25 -- Laini's Leading Lady
NOTE: This blog is a continuing dialog between the two faces of rilla. The identity crisis is explained (if such a thing is possible) in the first edition. Click here to read: 1 -- Introduction
Rilla: Today I am interviewing, children’s author, rilla, about a book for young adults she recently read – Faeries of Dreamdark- Blackbringer by writer and artist, Oregon dweller, Laini Taylor.
rilla: Wow, you sound good. Very professional – I think…
Rilla: Ahem. Thank you. So, rilla, what attracted you to Laini Taylor’s book other than the color of her hair?
rilla: Well, I first read about Laini’s book in a rave review on the blog of Fuse#8.
Rilla: I mean – magenta? Really…what exactly would possess…?
rilla: I love magenta.
Rilla: Magenta? For hair…? You’re not thinking what I think you’re…?
rilla: Are you going to ask me a real question …?
Rilla: Sorry?
rilla: A real question about Laini’s book?
Rilla: Umm…OK…ummm…
TAP TAP
Rilla: Will you STOP tapping on my head.
rilla: Can we get the REAL interviewer in here please. This apprentice is wasting my time…?
Rilla: I AM the real interviewer.
rilla: NOT IF YOU DON’T HAVE A QUESTION TO ASK.
Rilla: Wait, wait, I have one…Why would anyone in their right mind read fantasy?
rilla: Sheesh. I’ll just take it from here …
Blackbringer is a tale of an unraveling world – a world that was woven as a dream tapestry by the Djinn masters, where mistakes in the form of devils were locked up in bottles by the faery champion of old, Bellatrix.
So, a thousand years later, why are the bottles coming uncorked and the tapestry failing? Magpie Windwitch, alone of faeries, knows of the devastation caused to the world by a new, undreamed of species, humans. Immune to the ancient spells they are busily opening bottles in the hope of finding a magical being to grant them their wishes. Magpie must follow in their messy footsteps trying to undo the damage. But now they have gone too far.

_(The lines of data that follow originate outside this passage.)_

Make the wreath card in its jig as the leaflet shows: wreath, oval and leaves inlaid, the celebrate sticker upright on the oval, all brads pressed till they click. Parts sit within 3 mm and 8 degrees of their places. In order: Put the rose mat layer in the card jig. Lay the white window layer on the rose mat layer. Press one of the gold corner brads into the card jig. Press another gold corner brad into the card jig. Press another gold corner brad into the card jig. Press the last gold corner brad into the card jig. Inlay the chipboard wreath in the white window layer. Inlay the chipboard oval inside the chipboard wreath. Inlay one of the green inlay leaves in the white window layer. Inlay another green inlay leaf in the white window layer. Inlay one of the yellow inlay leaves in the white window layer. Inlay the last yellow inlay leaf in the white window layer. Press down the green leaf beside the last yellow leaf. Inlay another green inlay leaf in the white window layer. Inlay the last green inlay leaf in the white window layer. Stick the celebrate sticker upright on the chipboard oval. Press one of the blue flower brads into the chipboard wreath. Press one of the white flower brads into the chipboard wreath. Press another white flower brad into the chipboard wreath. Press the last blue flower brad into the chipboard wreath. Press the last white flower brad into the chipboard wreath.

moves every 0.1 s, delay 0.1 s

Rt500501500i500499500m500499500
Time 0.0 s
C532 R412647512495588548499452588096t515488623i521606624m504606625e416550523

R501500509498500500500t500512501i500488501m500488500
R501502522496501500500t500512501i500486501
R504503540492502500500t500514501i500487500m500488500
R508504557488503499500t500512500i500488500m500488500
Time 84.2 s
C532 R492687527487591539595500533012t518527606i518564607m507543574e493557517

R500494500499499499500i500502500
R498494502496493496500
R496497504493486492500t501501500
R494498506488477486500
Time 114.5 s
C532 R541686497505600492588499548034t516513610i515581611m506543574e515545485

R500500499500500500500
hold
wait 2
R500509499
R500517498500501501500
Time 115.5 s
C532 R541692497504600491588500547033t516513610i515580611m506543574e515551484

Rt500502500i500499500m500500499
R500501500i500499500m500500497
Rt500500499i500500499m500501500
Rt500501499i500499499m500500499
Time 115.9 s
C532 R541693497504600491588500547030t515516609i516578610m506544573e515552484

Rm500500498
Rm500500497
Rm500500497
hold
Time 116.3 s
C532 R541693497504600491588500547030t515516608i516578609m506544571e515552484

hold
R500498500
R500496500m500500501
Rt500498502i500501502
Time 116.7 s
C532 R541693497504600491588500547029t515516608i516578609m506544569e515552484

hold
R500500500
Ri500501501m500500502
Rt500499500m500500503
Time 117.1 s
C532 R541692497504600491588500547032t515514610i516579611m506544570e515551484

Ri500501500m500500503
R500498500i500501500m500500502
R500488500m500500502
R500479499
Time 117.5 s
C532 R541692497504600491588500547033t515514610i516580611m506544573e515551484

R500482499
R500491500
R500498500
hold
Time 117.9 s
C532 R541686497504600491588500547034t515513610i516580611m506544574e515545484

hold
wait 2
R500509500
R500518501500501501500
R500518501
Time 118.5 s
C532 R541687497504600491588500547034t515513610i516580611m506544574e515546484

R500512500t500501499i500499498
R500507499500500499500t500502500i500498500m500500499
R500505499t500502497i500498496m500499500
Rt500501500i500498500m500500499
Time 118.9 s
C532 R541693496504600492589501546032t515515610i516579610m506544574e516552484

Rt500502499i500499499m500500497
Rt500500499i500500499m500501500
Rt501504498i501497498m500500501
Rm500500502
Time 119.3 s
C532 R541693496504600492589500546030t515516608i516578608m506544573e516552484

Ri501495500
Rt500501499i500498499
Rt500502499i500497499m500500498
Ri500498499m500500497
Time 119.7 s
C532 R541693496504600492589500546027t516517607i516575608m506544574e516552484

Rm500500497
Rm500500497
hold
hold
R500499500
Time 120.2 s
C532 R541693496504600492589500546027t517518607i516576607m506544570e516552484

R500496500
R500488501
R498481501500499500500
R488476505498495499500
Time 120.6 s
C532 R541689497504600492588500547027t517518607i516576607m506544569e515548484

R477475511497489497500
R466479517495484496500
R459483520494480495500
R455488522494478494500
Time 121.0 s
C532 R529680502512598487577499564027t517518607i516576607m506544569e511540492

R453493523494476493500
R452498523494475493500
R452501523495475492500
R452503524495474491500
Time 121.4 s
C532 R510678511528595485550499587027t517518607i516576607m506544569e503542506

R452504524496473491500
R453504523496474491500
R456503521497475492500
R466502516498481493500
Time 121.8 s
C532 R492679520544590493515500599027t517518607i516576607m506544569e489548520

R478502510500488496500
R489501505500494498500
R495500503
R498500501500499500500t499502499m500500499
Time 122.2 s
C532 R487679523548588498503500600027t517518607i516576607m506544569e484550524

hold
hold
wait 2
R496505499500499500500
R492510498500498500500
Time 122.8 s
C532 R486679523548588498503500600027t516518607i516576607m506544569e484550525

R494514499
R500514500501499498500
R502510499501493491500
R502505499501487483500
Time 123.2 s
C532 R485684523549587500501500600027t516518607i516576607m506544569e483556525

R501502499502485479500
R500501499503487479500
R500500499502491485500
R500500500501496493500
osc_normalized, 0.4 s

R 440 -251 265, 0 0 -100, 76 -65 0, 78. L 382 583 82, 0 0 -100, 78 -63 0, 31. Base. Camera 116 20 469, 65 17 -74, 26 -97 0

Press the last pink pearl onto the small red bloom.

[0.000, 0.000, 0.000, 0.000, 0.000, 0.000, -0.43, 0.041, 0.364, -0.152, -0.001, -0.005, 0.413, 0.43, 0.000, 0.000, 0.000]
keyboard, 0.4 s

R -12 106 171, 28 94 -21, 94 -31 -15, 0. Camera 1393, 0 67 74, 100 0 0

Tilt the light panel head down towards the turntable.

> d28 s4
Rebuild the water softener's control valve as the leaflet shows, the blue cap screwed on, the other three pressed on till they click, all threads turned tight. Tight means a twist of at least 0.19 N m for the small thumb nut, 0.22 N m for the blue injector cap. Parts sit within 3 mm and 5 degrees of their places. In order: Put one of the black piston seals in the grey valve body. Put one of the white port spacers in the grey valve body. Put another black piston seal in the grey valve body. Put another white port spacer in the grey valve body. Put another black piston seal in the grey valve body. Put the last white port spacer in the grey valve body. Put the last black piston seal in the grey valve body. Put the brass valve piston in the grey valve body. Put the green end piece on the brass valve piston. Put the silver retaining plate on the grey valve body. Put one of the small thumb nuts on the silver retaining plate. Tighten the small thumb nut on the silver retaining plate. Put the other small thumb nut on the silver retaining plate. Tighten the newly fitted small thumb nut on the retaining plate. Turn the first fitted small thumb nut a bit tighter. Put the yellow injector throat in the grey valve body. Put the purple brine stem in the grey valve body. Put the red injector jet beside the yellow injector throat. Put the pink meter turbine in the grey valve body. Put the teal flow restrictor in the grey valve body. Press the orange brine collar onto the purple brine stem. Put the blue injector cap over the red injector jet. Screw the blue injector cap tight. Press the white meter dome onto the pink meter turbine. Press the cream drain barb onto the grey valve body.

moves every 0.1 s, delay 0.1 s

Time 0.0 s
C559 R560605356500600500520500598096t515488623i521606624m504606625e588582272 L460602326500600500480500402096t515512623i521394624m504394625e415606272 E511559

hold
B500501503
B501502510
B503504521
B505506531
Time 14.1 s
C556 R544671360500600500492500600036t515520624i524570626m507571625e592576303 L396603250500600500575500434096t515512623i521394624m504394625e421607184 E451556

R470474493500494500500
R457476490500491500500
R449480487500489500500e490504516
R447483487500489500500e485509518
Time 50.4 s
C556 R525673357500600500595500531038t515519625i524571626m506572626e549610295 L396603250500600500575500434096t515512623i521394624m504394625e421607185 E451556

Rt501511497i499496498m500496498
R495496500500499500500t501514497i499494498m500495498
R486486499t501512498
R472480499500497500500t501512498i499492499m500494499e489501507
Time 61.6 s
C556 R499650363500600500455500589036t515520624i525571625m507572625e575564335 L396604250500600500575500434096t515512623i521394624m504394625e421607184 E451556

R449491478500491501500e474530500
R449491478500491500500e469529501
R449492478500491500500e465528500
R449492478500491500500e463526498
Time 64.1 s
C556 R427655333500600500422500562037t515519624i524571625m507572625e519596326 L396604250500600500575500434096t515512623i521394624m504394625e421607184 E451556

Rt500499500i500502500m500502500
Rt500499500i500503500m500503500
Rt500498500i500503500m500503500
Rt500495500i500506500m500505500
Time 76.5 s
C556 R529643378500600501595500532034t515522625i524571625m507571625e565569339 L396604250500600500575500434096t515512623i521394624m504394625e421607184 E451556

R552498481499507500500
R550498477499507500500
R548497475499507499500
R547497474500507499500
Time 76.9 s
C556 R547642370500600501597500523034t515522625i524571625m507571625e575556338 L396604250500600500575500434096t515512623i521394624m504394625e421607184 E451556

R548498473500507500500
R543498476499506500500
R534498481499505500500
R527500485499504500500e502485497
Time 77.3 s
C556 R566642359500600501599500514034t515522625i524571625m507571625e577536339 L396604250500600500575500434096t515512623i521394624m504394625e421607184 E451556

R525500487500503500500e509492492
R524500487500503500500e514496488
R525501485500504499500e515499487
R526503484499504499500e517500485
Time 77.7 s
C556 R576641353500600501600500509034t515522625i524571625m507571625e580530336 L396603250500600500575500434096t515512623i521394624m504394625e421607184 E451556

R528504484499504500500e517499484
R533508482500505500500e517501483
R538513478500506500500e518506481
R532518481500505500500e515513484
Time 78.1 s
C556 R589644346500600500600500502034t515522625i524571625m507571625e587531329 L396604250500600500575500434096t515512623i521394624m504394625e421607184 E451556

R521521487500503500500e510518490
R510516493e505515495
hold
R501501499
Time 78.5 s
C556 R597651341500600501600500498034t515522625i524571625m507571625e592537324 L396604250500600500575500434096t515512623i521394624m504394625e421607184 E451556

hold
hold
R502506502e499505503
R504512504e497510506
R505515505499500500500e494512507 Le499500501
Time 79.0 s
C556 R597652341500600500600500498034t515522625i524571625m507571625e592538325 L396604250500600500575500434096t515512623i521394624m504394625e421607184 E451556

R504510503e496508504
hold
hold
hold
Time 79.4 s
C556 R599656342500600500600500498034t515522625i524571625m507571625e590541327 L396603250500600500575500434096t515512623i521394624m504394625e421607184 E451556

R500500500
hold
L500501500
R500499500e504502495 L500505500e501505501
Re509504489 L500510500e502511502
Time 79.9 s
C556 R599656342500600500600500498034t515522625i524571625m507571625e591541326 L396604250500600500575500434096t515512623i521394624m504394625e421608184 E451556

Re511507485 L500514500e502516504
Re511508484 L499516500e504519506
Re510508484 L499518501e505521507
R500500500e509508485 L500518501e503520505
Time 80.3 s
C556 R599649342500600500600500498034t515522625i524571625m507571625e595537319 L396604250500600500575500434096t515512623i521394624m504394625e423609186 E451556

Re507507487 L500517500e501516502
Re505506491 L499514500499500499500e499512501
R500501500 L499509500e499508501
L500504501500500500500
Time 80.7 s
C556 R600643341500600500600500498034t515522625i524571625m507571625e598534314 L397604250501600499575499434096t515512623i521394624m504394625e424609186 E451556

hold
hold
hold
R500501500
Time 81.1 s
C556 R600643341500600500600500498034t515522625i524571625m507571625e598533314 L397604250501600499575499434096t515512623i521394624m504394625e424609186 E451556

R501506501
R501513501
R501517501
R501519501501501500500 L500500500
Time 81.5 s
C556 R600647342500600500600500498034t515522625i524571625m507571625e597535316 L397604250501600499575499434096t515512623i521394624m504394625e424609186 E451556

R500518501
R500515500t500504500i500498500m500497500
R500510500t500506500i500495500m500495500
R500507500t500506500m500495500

Someone has opened the one bottle sealed by the Djinn king, Magruwen, himself. The faeries have forgotten the wisdom and lore of their kind in the long peace. They have no idea what the Magruwen thought important enough to leave his mark on. Magpie and her band of cheroot-smoking, gypsy-caravan-toting, play-acting crows must fight an evil that will settle for no less than world annihilation. Before she can defeat it, she must discover what it is, and most importantly, who she is herself. An immense task for a tiny lass – will she manage before it is too late?
Rilla: So does she?
rilla: Does she what?
Rilla: Save the world?
rilla: Read the book.
Rilla: What’s the point of getting you to review it if you won’t tell me how it ends?
rilla: The point is to get you to READ THE BOOK. I recommend it. The magnitude of Laini’s vision transported me into a colorful world of tattooed faeries and nose-picking imps, cursing crows and dastardly devils, and one small, tough faery who won’t take no for an answer. It is a powerful and imaginative creation-myth that brings home to us the destructive nature of our species and the unraveling of our own tapestry or ecosystem. Yet, it gives us the hope that the courage of a few determined individuals, no matter how small, can stop the devastation and begin the healing process. As a reader I was captivated – as a writer I was inspired to follow my own muse the way Laini has done to such effect. Dreams, she insists, are everything.
Rilla: Faeries and dreams, huh? Sounds a bit frou-frou to me.
rilla: It isn’t. The villains are frighteningly real, the tension mounts throughout, the story is every bit as thrilling as you would want. And it proves that strong female protagonists can come in all sizes even ones no larger than will fit comfortably on the back of a crow.
In short, Laini’s book reminded me once again why I LOVE fantasy…
Some of my favorite lines:
“It was an evil bramble, taller than tiptoes and dense as a mermaid’s braid…”
“Batch moved on, a pendulum of drool swinging from his lower lip.”
“It was a formless thing, unfixed, the edges of it bleeding into the night like watercolors on wet paper.”
“In the southern reaches of the great wood, Magpie and the crows sat around a fire with a clan of hedge imps, trading wind songs for scamper ballads and sipping spiced wine.”
Recommended Musical Accompaniment: Afro-Celts: Volume II and Solas
Recommended drink: Spiced Wine…preferably red and from Oregon
Recommended food: Fondue…cheese to be melted on a stick held over a campfire or over the more upmarket version of the campfire…the backyard grill…whichever way…it must be under the stars and moon followed by copious amounts of chocolate.